Note: During Chicago School of Data Days, Smart Chicago hired a corps of documenters to take notes, write, photograph, and record our conference sessions. We want to feature some of our documenter’s writing in a series of blog posts. Our first post is from Genevieve Nielsen who wrote about the Access Gaps Session from the first day of Chicago School of Data Days. You can also watch the video of the session here.
As the Chicago School of Data evolves, the accessibility of reliable data remains a challenge to its growth. In fact, Kathy Pettit of the Urban Institute began the conference by mentioning that looking for data often feels like “looking for a needle in a haystack.” The Chicago School of Data Conference began with three sessions under the heading of “Gaps” to discuss how organizations are currently using data and how to improve accessibility.
In the session on Access Gaps, Traci Stanley, the Director of Quality Assurance for Christopher House, spoke of her involvement in the Chicago Benchmarking Collaborative: “We were all tracking outcomes of our programming, but we were getting questions from our boards about how we compare to similar social service agencies.” In the non-profit world, benchmarks don’t really exist, and if they do, “you feel like you are comparing apples to oranges,” said Stanley.
Initially a group of five, the Chicago Benchmarking Collaborative “came together for comparative insights” and improve the quality of data on non-profit outcomes in Chicago. How do you compare programs and target populations, so you can know that you are comparing apples to apples?
Now a group seven agencies, the Collaborative engaged an outcomes expert and purchased Efforts to Outcomes (ETO) software to build their own reports and track outcomes and create consistency in the data. ETO “is really flexible and worked for a number of different programs.” The cross-agency data reporting created greater accountability; “it has helped identify effect program strategies.” Programming changes are now driven by data results.
Responding to a question from the audience, Stanley said “We should have discussed the agency’s ability to track data. We spent a lot of time on what we are going to track and not on how we are going to track it.”
Stanley’s presentation sparked several questions from the audience on funding increases from the project. She answered, “Funders really embrace the data.” “Since we are all competing for funding, it took a lot of trust for us to work together.”
Eliza Moeller, Director of the Data-Practice Collaborative at the University of Chicago discussed Data on CPS Schools. She began by saying, “The CPS has excellent data. ” The CPS data has been a model for other school systems. The have created the “freshmen on-track indicator” based on determinants of high-school success. The CPS Performance Website does a yearly school evaluation report and makes “a tremendous amount of data available. Very often the data are broken down by schools. ” However, many problems are present in the data; for example, they lack data on charter schools. “The CPS is pretty transparent about data at the school level. At this moment, it seems pretty up to date.”

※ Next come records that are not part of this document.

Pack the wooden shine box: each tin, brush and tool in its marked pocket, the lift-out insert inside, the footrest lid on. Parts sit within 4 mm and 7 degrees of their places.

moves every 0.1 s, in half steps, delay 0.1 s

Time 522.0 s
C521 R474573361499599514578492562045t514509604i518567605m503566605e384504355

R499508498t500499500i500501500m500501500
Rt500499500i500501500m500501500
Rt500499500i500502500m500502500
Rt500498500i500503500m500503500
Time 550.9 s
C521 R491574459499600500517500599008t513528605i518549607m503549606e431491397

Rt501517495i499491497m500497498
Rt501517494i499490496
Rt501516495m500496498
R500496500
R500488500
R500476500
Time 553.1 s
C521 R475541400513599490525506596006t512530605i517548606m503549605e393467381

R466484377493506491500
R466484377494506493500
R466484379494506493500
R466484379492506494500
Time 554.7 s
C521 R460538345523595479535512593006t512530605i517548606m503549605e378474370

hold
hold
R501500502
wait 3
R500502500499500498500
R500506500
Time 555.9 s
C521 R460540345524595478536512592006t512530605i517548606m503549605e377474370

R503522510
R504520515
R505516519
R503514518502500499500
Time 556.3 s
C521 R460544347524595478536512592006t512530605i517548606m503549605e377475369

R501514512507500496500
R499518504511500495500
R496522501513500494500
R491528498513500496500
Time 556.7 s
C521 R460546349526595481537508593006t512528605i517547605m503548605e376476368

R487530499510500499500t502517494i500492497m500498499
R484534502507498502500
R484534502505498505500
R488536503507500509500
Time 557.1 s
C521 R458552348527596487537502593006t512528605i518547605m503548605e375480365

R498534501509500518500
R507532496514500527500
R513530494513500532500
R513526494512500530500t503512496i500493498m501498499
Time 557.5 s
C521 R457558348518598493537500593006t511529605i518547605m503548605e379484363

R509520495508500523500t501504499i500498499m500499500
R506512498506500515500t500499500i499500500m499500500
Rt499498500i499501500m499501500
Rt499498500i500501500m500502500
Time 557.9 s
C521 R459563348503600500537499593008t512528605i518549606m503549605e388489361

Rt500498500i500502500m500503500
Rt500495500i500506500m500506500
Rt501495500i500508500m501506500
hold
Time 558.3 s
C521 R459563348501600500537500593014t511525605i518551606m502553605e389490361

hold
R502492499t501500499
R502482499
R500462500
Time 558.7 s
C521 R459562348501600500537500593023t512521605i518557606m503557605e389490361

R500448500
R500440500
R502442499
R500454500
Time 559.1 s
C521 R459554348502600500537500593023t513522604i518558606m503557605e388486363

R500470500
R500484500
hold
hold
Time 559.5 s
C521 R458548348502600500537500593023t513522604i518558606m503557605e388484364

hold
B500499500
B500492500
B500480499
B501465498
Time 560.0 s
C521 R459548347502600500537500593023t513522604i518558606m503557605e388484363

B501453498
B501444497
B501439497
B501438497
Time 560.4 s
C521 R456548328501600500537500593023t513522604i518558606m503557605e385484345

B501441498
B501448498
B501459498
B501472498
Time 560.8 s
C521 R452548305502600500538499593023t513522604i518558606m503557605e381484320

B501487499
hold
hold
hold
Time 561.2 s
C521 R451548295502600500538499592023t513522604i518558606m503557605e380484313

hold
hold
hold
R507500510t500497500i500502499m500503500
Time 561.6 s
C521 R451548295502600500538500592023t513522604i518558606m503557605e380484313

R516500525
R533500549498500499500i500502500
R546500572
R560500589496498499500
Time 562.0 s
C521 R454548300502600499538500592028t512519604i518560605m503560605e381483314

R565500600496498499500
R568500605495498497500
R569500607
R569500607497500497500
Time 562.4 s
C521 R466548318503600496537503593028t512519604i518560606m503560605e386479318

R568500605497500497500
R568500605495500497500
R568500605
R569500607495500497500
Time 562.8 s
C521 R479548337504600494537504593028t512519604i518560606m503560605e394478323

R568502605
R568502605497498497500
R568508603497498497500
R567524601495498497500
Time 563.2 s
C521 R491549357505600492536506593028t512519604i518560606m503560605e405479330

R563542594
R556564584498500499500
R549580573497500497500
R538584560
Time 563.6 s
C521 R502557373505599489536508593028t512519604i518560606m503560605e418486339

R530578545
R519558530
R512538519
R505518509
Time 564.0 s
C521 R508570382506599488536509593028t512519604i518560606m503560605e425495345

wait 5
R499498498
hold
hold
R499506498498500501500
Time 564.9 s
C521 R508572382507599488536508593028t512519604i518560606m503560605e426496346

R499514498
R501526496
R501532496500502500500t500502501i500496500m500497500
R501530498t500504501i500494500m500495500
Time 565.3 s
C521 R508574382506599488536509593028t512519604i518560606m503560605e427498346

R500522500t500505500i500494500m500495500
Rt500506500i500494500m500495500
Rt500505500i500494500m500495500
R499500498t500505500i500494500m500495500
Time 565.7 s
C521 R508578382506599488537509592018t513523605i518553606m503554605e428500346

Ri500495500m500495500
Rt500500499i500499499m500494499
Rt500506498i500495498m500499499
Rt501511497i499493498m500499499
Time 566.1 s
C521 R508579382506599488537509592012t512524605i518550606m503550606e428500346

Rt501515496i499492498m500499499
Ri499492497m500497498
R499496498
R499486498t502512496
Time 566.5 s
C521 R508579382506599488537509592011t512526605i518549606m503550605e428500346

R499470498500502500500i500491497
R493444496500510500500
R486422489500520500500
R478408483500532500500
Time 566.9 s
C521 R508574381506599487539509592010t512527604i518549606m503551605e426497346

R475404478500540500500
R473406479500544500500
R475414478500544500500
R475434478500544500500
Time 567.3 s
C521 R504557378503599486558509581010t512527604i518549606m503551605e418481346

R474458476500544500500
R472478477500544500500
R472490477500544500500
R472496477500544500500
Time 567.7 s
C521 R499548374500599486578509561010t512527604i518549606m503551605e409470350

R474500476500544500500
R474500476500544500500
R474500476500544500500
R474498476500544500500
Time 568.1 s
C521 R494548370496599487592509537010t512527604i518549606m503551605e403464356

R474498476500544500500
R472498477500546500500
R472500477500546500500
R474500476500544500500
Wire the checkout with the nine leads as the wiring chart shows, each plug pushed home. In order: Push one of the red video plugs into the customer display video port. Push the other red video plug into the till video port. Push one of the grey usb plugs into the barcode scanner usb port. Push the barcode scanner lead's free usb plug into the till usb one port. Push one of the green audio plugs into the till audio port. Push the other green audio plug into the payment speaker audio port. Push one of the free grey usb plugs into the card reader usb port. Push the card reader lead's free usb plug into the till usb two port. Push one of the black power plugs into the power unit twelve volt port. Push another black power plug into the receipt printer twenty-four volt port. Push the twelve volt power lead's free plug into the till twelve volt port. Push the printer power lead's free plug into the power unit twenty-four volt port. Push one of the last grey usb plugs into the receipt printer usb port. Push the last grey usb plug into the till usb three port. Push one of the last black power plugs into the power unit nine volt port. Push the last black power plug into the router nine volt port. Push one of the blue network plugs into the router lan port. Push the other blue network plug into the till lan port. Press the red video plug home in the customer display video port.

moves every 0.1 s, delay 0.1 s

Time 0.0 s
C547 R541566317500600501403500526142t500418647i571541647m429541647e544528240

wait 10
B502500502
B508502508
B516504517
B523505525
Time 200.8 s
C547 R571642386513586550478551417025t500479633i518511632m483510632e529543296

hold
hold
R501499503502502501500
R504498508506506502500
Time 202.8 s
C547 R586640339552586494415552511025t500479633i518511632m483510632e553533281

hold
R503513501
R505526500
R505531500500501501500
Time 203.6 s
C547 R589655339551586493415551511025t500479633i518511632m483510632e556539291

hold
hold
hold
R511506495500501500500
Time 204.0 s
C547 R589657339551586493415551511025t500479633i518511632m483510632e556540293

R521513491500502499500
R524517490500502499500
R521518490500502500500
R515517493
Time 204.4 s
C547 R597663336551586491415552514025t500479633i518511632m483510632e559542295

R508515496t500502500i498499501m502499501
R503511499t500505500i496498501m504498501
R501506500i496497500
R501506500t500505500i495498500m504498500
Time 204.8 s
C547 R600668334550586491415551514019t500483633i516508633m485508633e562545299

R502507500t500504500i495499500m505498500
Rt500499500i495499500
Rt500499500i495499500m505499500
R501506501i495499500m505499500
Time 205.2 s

Moeller works with data to create useful reports – they are currently available at ccsr.UChicago.edu. Among many things, the current report includes data on freshmen on-track rates compared to the CPS average. The also have a report on college enrollment that will be released soon – on projected college enrollment and college enrollment.
When discussing next steps for this project, Moeller stated: “The goal is to move to an online format and really interact with it. That will come out through UChicago Impact.”
The presentation sparked a question on how to improve the outreach to schools and parents. Moeller answered: “We look for partner organizations – principals networks, college counselors networks etc. We go where there is an existing structure where we can help drive the dialogue.”
Tracy Siska, the Executive Director of the Chicago Justice Project, brings a academic research perspective to his work with the criminal justice system in Chicago. With the Smart Chicago Collaborative, he created a project called Crime and Punishment in Chicago. They have been focused on building a systems approach to data around sexual assault. They created a task force to determine how cases drop out of the system.
Advocating a systems approach as opposed to an incidence approach to data, Siska states that “using only incident data without a system approach means that what makes it into the news is just wrong.” For example, in Chicago from 2005 to 2009, there were 6,000 calls for rape a year, but only 1400 reports a year, then 1300 and then 1200. While reports were declining, the number of calls for service were the same, people began to incorrectly report that rape was declining in Chicago.
Siska said, “The [Chicago Police Department] is really good at capturing data, but not good at using it.” Due to the struggles of accessing data at the city, county and state level, Siska said, “I don’t think access is right around the corner.”